Checkstop (xstop): An error that results in the system being forcibly rebooted by the firmware.
Diagnosing a Checkstop
There are a few ways to obtain logs of a checkstop.
From either the OS or Skiroot, run this as root/sudo after the machine has force-rebooted following the checkstop (but before rebooting again):
nvram --unzip lnx,oops-log
If you're lucky, it will return a log of the most recent checkstop.
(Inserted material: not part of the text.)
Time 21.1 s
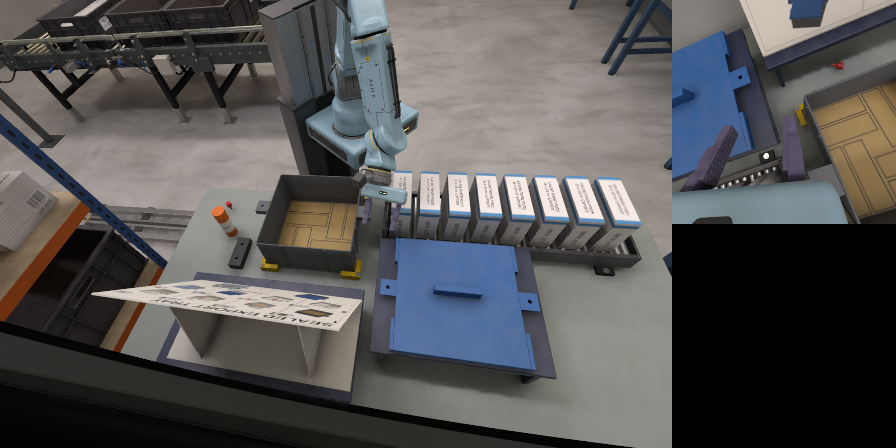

If you instead get
nvram: ERROR: can't decompress text: inflate() returned -3, then the log in NVRAM is corrupted for some reason, and you'll need to try a different approach.
Before the checkstop occurs, run the following from the OS (this is for Debian; most other distros package it as well; see your distro's documentation for details):
sudo apt install opal-prd
Once installed, if you're lucky, any subsequent checkstops should show up in
While the checkstop occurs, be connected to the BMC Client Console from another machine. During the subsequent forced reboot, Hostboot will print a log of the checkstop.
Known Checkstop Issues
(NCUFIR) NCU no response to snooped TLBIE
This is a firmware bug that was already fixed by IBM PNOR v2.18. According to Hostboot issue 220, the fix was in HCODE commit 9eb379569ffc1ae192aaa82bba43b25a051633b4 ("CME: big core workaround for field TLBIE xstop", committed 2021 March 23). Unfortunately that fix has not yet been merged to Raptor's HCODE repository.